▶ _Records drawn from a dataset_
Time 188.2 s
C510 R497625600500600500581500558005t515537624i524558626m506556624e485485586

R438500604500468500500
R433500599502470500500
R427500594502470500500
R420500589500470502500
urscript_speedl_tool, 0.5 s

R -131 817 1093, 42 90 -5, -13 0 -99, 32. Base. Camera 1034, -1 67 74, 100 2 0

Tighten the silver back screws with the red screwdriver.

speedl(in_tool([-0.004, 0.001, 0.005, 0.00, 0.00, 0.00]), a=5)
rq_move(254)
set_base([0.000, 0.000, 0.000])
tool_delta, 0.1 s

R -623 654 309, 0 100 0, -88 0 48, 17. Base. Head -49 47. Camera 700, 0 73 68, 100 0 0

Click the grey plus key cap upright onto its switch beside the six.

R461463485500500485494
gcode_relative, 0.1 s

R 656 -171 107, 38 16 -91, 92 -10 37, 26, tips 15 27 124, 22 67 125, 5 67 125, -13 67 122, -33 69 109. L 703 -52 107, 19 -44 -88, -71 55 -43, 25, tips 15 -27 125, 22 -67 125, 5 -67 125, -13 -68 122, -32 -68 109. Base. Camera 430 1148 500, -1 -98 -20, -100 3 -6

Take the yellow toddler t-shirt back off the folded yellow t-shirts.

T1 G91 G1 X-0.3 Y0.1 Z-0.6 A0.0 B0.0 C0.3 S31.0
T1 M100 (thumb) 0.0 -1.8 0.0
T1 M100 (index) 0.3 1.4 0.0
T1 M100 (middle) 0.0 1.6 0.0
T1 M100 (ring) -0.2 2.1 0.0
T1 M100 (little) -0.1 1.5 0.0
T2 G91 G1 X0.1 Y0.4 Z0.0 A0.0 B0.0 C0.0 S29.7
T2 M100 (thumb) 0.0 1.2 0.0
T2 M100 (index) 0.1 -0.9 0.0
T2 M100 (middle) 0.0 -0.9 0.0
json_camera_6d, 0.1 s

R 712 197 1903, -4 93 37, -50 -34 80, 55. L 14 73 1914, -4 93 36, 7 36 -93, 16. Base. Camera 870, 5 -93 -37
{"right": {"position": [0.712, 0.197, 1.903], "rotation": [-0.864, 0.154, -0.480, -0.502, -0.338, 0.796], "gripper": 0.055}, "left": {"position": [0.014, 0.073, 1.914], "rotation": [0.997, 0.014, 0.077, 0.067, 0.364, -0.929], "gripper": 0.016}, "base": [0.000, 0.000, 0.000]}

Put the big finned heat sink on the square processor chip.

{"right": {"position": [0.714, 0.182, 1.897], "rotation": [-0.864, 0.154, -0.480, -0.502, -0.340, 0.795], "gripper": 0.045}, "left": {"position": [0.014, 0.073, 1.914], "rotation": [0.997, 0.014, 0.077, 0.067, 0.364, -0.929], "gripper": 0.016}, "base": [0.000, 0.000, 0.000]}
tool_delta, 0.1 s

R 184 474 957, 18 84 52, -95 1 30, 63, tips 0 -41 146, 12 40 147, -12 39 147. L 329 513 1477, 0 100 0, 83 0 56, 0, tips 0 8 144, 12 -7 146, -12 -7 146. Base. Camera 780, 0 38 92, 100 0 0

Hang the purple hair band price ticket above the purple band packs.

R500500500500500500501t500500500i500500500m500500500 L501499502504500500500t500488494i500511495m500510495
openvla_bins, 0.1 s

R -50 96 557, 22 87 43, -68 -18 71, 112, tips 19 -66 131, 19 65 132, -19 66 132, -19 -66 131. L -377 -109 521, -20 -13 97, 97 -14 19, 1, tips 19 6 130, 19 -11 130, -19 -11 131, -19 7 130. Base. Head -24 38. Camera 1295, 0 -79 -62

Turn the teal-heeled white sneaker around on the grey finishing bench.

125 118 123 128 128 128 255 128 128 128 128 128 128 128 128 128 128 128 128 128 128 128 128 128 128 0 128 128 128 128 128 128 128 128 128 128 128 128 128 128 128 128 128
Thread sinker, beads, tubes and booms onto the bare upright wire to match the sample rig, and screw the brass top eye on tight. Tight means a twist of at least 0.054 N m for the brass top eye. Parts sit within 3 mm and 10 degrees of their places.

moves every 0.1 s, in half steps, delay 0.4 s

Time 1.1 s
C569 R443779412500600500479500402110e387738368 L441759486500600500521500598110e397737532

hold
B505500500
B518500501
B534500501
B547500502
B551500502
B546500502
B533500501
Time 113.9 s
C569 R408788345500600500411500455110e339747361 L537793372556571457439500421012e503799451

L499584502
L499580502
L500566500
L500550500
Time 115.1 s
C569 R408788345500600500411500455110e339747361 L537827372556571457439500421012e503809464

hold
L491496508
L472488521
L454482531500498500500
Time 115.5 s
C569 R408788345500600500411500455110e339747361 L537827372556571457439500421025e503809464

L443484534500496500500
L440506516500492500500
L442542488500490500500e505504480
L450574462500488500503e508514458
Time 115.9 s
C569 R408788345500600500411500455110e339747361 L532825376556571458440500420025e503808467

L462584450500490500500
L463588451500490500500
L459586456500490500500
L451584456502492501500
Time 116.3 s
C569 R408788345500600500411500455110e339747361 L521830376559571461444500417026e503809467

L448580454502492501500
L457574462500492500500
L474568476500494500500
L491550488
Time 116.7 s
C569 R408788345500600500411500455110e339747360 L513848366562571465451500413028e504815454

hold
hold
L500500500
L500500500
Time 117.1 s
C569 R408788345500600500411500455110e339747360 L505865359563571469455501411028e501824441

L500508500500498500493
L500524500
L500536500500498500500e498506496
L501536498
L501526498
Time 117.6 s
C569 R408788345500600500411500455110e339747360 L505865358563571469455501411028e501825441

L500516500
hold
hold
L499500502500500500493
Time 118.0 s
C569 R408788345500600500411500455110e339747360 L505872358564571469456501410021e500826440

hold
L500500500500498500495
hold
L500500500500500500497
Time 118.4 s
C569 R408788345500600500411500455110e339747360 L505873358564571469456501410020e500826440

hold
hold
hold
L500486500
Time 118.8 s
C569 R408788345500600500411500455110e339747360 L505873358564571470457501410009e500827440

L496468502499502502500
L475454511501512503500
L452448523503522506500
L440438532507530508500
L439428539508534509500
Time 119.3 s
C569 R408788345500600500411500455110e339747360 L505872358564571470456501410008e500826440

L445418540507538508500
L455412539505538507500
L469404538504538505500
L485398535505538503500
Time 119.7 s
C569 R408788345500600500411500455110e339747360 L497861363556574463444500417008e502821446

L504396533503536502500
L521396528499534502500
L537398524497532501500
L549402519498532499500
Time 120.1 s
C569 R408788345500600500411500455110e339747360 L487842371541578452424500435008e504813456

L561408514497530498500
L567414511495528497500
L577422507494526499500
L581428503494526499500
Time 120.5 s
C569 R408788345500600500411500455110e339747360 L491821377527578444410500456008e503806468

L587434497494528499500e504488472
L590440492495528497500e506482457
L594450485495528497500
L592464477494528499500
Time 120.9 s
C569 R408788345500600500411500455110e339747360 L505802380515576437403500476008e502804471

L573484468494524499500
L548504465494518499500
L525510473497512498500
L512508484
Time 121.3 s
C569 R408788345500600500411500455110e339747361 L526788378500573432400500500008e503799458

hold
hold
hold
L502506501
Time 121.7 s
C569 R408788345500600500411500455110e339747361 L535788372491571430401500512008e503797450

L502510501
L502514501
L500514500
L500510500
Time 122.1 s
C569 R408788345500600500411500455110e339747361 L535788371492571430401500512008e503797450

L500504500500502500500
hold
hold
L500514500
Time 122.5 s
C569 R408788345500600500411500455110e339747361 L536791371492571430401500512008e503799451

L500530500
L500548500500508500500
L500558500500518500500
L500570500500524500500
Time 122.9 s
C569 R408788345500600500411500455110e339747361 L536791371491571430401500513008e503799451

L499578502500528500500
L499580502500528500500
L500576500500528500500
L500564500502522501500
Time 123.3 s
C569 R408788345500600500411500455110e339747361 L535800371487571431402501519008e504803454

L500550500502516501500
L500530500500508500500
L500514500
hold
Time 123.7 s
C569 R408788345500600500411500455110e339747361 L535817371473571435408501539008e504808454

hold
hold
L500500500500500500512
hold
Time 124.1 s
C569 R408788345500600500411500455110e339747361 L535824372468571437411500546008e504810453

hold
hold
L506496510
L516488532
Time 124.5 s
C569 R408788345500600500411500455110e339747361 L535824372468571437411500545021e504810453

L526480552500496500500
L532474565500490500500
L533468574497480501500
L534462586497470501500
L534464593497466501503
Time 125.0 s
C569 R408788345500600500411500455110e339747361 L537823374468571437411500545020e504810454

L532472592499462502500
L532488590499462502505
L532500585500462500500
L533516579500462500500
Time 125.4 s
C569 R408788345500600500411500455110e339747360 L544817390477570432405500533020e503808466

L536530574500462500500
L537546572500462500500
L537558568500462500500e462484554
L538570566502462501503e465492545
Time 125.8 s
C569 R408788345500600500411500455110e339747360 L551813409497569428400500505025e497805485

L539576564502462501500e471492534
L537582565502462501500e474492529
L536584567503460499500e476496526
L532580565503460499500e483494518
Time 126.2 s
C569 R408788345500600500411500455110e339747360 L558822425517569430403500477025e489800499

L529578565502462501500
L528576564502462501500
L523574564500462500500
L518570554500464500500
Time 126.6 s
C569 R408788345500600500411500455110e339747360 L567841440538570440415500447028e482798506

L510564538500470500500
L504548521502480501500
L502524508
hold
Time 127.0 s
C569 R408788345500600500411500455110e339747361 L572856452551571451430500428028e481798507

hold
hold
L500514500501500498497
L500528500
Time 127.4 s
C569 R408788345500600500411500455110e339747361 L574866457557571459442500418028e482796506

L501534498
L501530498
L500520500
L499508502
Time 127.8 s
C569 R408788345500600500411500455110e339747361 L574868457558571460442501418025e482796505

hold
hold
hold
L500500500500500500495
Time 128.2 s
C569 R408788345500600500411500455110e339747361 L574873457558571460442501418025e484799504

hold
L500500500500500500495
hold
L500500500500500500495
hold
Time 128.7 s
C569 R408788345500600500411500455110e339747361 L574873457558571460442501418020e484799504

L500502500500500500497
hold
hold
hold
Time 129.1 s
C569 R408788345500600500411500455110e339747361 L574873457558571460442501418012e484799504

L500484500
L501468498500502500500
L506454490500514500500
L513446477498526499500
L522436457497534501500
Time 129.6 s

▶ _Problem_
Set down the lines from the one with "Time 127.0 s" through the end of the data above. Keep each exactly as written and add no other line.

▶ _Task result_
Time 127.0 s
C569 R408788345500600500411500455110e339747361 L572856452551571451430500428028e481798507

hold
hold
L500514500501500498497
L500528500
Time 127.4 s
C569 R408788345500600500411500455110e339747361 L574866457557571459442500418028e482796506

L501534498
L501530498
L500520500
L499508502
Time 127.8 s
C569 R408788345500600500411500455110e339747361 L574868457558571460442501418025e482796505

hold
hold
hold
L500500500500500500495
Time 128.2 s
C569 R408788345500600500411500455110e339747361 L574873457558571460442501418025e484799504

hold
L500500500500500500495
hold
L500500500500500500495
hold
Time 128.7 s
C569 R408788345500600500411500455110e339747361 L574873457558571460442501418020e484799504

L500502500500500500497
hold
hold
hold
Time 129.1 s
C569 R408788345500600500411500455110e339747361 L574873457558571460442501418012e484799504

L500484500
L501468498500502500500
L506454490500514500500
L513446477498526499500
L522436457497534501500
Time 129.6 s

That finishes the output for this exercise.